- Episode no.: Season 3 Episode 9
- Directed by: Pamela Fryman
- Written by: Matt Kuhn
- Production code: 3ALH09
- Original air date: November 19, 2007

Guest appearance
- Orson Bean as Bob;

Episode chronology
| ← Previous "Spoiler Alert" | Next → "The Yips" |
- How I Met Your Mother season 3

= Slapsgiving =

"Slapsgiving" is the ninth episode in the third season of the television series How I Met Your Mother and 53rd overall. It originally aired on CBS on November 19, 2007.

== Plot ==
Future Ted tells his kids about a private joke he and Robin used to share while they were dating: they would salute whenever another person used a word that sounded like a military rank before another word in a sentence (an example being "Kernel (Colonel) Stuck In My Teeth"). However, since breaking up they simply share awkward looks whenever someone does it, and are unable to spend time alone together.

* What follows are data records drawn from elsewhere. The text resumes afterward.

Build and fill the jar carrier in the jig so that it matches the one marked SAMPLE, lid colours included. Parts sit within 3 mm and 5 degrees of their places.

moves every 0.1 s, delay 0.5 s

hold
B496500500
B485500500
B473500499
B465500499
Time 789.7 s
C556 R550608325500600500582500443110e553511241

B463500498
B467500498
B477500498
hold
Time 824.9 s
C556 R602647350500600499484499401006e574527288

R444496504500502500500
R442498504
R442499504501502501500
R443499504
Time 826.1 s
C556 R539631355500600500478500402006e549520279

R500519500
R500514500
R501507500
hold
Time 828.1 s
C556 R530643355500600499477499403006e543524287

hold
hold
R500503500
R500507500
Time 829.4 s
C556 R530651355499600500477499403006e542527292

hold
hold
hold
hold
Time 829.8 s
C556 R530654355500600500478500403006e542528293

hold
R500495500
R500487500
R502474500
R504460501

Thanksgiving is approaching, and this will be the group's first with Marshall and Lily as a married couple. With Lily obsessing over making sure it is perfect, Robin invites her 41-year-old boyfriend Bob (who Ted perceives to be ancient) to Thanksgiving dinner, and Marshall terrorizes Barney in the days leading up to Barney's third slap and has even set up a countdown website. When Robin and Ted are the only two members of the group to show up to a night of baking pies, they notice that they have nothing to talk about when they are together, creating a nagging feeling that they are no longer really friends, but end up having sex out of awkwardness.

When Ted and Robin arrive at Marshall and Lily's apartment for Thanksgiving, they reveal separately to their friends what happened. Over the men's objections, Lily convinces Robin to talk to Ted about their relationship. After the two discuss how weird it is to be around each other, they come to the realization that they are not friends and agree that after the dinner they should not see each other again. Meanwhile, Barney begins to get upset at the notion of another slap. Following Marshall's relentless taunting of Barney and lack of interest in helping her prepare, Lily declares as Slap Bet Commissioner that no slap would occur on Thanksgiving, much to Barney's delight and Marshall's dismay.

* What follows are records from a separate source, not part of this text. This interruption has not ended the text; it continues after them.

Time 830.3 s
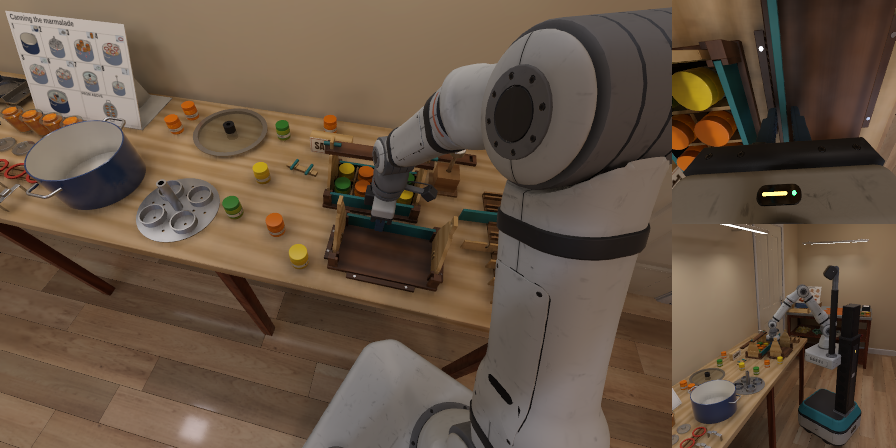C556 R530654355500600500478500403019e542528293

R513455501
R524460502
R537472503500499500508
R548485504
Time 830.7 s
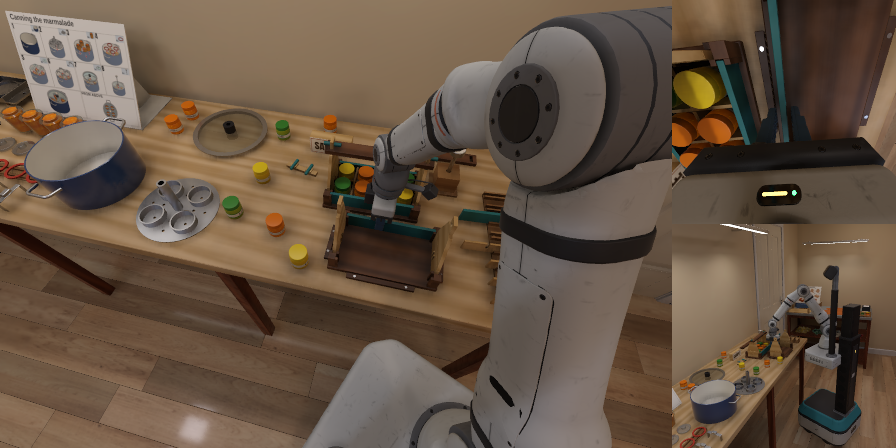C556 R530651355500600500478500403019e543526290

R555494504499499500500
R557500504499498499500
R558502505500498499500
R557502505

Everyone sits down for Thanksgiving dinner and Lily is upset that no one is taking it very seriously. Robin and Ted exchange sad glances with each other. Marshall speaks up and thanks Lily for her hard work in putting together the dinner. Later during dinner Bob uses the phrase "major buzzkill", and Ted and Robin absent-mindedly salute, causing them to realize there is still a connection between them and they can still be friends. Future Ted tells his kids that since he had a great evening with his friends (and Bob), he takes them to Marshall and Lily's to spend Thanksgiving every year. Barney begins to taunt dismayed Marshall as the slap countdown enters the last ten seconds. At first Lily warns him not to go through with the slap, but when Barney keeps taunting, she allows the slap to happen with only three seconds to go. Overjoyed, Marshall slaps Barney immediately sending him flying across the room before singing "You Just Got Slapped" (a song of his own creation) with everybody.

In the kitchen after dinner, Ted notes there is going to be a "major clean-up" making everyone unknowingly salute and despair. Marshall asks if this is going to be a regular occurrence from now on and Robin replies, "That's the general idea", causing another salute.

== Critical response ==

- Donna Bowman of The A.V. Club rated the episode B.

- Eric Goldman of IGN gave the episode 8.5 out of 10. He describes the slap bet as one of the funniest running jokes of the series. Goldman was also impressed by how well Neil Patrick Harris took the slap, describing it as "like Biff Tannen taking a punch from George McFly".

- Entertainment Weekly put it on its end-of-the-decade, "best-of" list, saying, "After winning permission to slap Barney in a bet, Marshall renames Turkey Day in 2007. Slapstick ensues, setting the stage for "Slapsgiving 2" in 2009. Did we mention it's a real knee-slapper?"